1. Name and one other identifier at triage
2. Patients who are not triaged to the back my have routine registration that does not discourage the patient from completing care (Comment: If you have a conditions of admission form with guarantors, personal liability statement, and assignment of benefits, you are at risk for financial discussions and resulting patient departures. CMS has indicated that any system that induces departures will be at risk for citation for violating EMTALA.)
3. You MAY ask for insurance information and copy the card
4. You are strongly DISCOURAGED from any financial discussions at this point
5. If the patient asks about financial issues, you are to say that finances can be dealt with following care
6. If the patient continues to insist, the best practices indicate that a financial person experienced in EMTALA should hold that conversation (Comment: I strongly recommend that physicians and nurses NOT DISCUSS any financial issues with the patient at any time)
7. You may contact a physician for medical purposes at any time, but not for gatekeeper permission to treat (Comment: private physicians should be contacted only where there is a documented medical need, and no request by the PCP to send the patient to the office should be granted.)
8. You may contact the insurance company after care is initiated (although most now do not require that), but if permission to treat or admit is DENIED, you still must provide the care. (So why call?)
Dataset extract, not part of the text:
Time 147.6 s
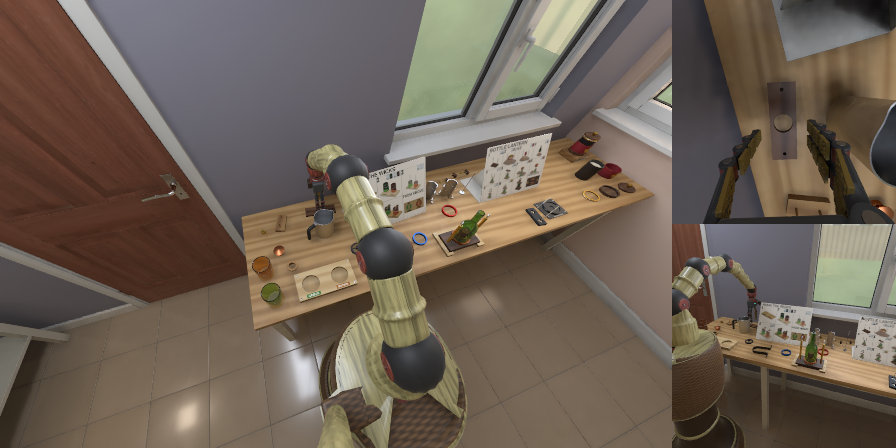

9. It is not required, but is considered a prudent approach, to separate the financial face sheet from the treatment record, so the treating physician is not aware of denials or types of insurance.
10. Once the patient has had an MSE and is stabilized and/or admitted or the patient is determined not to have any emergency medical condition under the law, completion of registration and financial discussions may occur without EMTALA restrictions.